A green Shiva goddess holds up a futuristic metallic orb, while an androgynous vampire-like creature gazes lovingly/hungrily at a horizontal body. A mushroom cloud and a praying alien are in the background.
This is the bewildering cover art for Apraxia's umpteenth release, "Weapons of Mass Deception."
Apraxia front man Siren313 is less than subtle. On "Totenplatz" (German for "dead place") he sings entirely in the Hunnish language. Side two opens with "Amplified," a song trancy enough to be heard at Level nightclub, but from there, side two is dedicated to Apraxia's political passions. "Opium & Oil" is a half minute of John Kerry and George W. Bush sound bites. "Glass" is unremarkable except for a little lyrical nugget that sums up Siren313's outlook on life: "Destruction eminent but we survive." "Sociovirus" has Apraxia teaming up with rapper Ill Wizzard, whose lyrics read like "The People's History of the United States." One of his strangest lines comes near the end: "It's a new day/I'm cleaning up the Web pages/Rewriting history for all human races."
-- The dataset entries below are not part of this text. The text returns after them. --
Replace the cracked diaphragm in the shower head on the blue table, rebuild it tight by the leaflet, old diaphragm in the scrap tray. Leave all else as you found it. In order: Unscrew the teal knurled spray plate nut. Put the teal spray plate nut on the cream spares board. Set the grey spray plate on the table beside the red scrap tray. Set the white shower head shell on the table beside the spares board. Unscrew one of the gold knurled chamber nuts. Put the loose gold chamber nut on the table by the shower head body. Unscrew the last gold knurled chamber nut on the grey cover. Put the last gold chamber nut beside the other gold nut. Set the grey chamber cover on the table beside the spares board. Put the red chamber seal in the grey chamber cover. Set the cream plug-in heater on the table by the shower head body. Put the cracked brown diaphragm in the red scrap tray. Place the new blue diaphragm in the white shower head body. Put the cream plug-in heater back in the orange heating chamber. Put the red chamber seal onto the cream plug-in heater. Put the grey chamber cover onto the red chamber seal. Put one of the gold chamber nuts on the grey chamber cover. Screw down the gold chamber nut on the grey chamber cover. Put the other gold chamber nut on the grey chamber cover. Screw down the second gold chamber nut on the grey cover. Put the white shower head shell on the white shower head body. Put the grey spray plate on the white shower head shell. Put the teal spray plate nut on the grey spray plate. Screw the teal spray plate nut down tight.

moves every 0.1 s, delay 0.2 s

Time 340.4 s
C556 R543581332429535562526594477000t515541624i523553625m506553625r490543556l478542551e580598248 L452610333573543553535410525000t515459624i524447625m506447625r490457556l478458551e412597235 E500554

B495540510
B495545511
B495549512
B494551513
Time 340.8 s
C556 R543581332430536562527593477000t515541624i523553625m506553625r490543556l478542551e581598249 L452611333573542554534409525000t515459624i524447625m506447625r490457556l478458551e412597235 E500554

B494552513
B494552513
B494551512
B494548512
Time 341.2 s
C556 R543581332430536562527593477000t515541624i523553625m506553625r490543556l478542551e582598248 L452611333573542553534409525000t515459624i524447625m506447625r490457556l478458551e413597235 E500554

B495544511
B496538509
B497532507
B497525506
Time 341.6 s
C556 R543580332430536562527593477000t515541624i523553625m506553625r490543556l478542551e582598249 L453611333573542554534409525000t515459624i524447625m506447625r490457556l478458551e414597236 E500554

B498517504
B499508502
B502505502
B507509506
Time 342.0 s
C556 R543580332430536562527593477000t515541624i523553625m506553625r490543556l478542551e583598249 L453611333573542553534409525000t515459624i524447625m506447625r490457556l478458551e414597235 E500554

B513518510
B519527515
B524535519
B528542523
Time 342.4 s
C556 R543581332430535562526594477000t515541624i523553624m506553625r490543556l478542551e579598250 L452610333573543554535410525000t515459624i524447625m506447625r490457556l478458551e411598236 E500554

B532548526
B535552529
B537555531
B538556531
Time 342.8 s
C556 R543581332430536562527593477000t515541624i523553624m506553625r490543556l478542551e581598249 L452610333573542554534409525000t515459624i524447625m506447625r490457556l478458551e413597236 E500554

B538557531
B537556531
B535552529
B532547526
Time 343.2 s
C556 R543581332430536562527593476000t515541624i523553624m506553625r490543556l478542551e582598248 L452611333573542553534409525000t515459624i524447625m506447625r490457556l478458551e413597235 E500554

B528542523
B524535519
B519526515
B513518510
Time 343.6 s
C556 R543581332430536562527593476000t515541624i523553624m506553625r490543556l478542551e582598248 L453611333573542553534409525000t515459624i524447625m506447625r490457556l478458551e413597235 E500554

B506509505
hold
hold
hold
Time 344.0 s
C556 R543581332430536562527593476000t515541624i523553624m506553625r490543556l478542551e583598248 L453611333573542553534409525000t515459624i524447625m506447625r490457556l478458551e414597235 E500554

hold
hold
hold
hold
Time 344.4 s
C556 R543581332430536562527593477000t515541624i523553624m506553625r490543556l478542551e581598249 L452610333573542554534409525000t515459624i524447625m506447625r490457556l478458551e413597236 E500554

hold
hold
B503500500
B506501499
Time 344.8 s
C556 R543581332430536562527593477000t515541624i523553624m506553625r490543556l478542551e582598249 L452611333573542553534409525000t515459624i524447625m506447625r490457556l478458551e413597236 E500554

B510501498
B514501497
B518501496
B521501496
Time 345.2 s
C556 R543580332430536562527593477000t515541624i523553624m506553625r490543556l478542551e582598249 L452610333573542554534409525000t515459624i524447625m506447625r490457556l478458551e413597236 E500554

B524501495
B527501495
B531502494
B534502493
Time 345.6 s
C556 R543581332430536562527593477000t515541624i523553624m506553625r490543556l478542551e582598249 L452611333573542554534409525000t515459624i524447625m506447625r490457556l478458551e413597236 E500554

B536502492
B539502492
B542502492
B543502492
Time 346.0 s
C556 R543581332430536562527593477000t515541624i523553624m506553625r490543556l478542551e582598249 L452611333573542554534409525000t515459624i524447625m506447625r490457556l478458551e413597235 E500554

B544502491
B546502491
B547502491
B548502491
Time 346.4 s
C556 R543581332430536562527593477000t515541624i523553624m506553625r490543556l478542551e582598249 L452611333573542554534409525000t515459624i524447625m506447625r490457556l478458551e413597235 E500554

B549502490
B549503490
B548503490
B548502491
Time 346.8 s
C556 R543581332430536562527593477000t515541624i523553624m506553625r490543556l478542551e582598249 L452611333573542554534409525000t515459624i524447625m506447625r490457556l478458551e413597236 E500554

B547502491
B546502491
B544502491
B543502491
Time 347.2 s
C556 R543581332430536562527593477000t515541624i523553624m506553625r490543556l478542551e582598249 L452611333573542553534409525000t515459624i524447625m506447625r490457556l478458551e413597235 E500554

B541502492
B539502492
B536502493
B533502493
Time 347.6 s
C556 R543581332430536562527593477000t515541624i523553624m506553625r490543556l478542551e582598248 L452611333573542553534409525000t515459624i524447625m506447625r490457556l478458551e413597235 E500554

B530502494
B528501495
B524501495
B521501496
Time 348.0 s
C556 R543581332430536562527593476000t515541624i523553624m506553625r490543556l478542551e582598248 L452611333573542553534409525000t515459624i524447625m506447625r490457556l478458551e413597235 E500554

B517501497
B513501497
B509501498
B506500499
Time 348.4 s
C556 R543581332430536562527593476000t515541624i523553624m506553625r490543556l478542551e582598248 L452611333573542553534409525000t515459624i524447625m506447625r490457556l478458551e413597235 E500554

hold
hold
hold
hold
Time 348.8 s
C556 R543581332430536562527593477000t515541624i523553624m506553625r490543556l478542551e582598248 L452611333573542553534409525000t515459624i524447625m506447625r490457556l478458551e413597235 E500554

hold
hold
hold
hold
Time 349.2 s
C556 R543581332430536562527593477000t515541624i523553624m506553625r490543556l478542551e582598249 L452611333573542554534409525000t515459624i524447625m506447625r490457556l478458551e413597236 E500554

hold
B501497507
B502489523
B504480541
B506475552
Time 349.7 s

Siren313 isn't entirely one-sided in his political leanings, though. "We make wars out of different gods," he notes on the more synth-poppy opener, "The Future." There is nothing wrong with musicians having a political stance as long as they have something new or interesting to say. Apraxia doesn't, which is why his more lighthearted Kraftwerk-inspired tunes are more interesting. "Blue & Grey" is a billowing 8-bit indebted instrumental. "Metrosexual Stranger" is a beat-heavy, self-conscious ode to commercial beauty marred by the chorus: "And it feels so stinging – yeah/Oh it feels so stinging down there."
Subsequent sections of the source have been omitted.